Spark源碼學習- SparkContext

SparkContext是整個Spark的唯一入口，是Spark上層應用和底層實現的中轉站，以重要性不言而喻，這也是我學習Spark源碼的第一步。
借鑑http://blog.csdn.net/OiteBody/article/details/54959608 博主裏面的時序圖，可以清楚的看到SparkContext的執行流程。

SparkContext在初始化過程中，主要實現以下幾個組件：

SparkEnv
DAGScheduler
TaskScheduler
SchedulerBackend
WebUI

在SparkContext中最重要的參數就是SparkConf，在源碼中可以看到，SparkContext裏面的conf是調用clone()而來的，然後進行各種驗證。

try {
    _conf = config.clone()
    _conf.validateSettings()

    if (!_conf.contains("spark.master")) {
      throw new SparkException("A master URL must be set in your configuration")
    }
    if (!_conf.contains("spark.app.name")) {
      throw new SparkException("An application name must be set in your configuration")
    }

    // System property spark.yarn.app.id must be set if user code ran by AM on a YARN cluster
    // yarn-standalone is deprecated, but still supported
    if ((master == "yarn-cluster" || master == "yarn-standalone") &&
        !_conf.contains("spark.yarn.app.id")) {
      throw new SparkException("Detected yarn-cluster mode, but isn't running on a cluster. " +
        "Deployment to YARN is not supported directly by SparkContext. Please use spark-submit.")
    }

    if (_conf.getBoolean("spark.logConf", false)) {
      logInfo("Spark configuration:\n" + _conf.toDebugString)
    }

    // Set Spark driver host and port system properties
    _conf.setIfMissing("spark.driver.host", Utils.localHostName())
    _conf.setIfMissing("spark.driver.port", "0")

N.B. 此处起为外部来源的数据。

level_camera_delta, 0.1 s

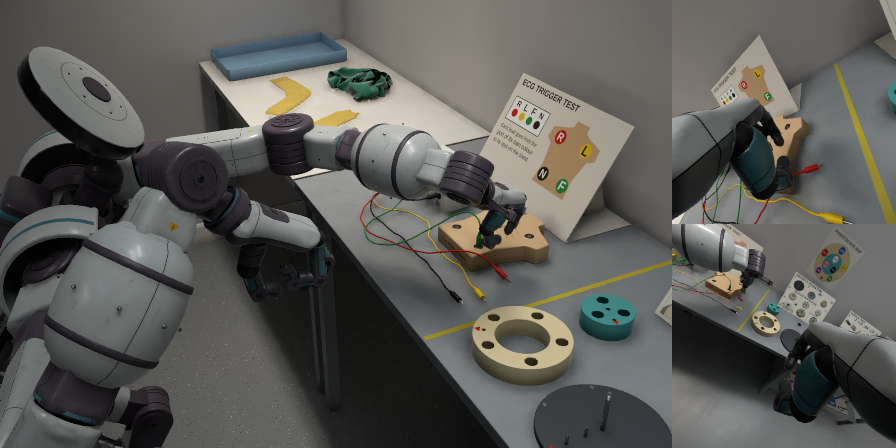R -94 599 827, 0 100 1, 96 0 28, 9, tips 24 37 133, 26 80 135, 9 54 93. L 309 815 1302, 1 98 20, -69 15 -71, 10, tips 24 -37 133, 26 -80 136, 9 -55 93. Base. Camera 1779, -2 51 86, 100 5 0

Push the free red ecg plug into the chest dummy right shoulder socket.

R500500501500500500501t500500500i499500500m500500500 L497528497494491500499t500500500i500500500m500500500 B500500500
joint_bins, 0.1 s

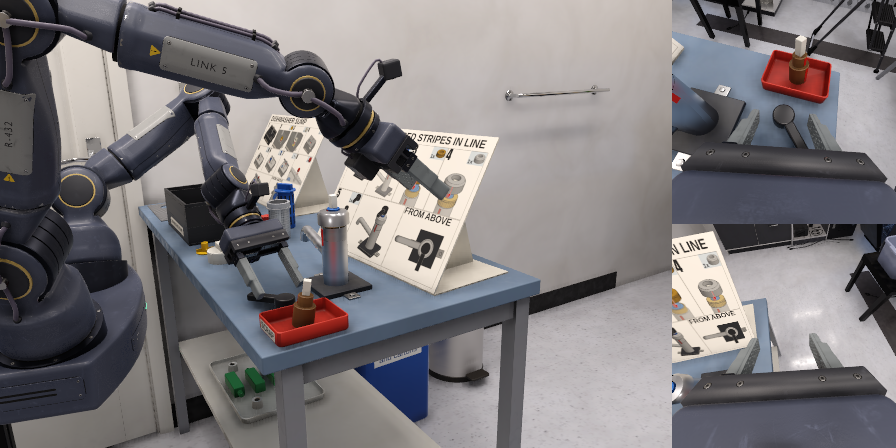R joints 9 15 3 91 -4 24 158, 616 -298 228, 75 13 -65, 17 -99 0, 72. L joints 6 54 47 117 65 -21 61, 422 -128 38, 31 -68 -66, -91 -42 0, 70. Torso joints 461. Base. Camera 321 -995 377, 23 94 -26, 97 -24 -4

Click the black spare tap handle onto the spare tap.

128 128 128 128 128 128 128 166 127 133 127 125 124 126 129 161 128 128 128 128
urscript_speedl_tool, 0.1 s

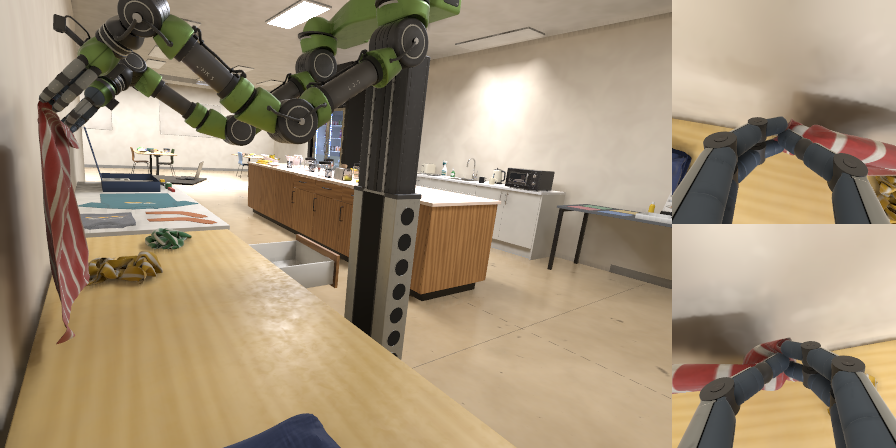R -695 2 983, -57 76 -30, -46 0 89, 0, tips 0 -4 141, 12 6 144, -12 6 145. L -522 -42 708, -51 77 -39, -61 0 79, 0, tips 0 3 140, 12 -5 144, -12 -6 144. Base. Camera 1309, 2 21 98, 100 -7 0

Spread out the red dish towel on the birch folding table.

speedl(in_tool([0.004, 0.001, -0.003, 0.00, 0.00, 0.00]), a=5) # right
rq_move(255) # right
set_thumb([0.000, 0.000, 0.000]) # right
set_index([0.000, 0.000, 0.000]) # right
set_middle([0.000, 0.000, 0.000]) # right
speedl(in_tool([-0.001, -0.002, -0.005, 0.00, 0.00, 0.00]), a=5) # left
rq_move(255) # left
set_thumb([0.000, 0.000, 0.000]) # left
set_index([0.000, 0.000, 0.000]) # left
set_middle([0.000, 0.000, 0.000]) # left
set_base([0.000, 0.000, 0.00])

    _conf.set("spark.executor.id", SparkContext.DRIVER_IDENTIFIER)

第一步，創建SparkEnv

SparkEnv是Spark的執行環境對象，其中包括與衆多Executor執行相關的對象。在local模式下Driver會創建Executor，local-cluster部署模式或者Standalone部署模式下Worker另起的CoarseGrainedExecutorBackend進程中也會創建Executor，所以SparkEnv存在於Driver或者CoarseGrainedExecutorBackend進程中。

_env = createSparkEnv(_conf, isLocal, listenerBus)
SparkEnv.set(_env)

private[spark] def createSparkEnv(
      conf: SparkConf,
      isLocal: Boolean,
      listenerBus: LiveListenerBus): SparkEnv = {
    SparkEnv.createDriverEnv(conf, isLocal, listenerBus, SparkContext.numDriverCores(master))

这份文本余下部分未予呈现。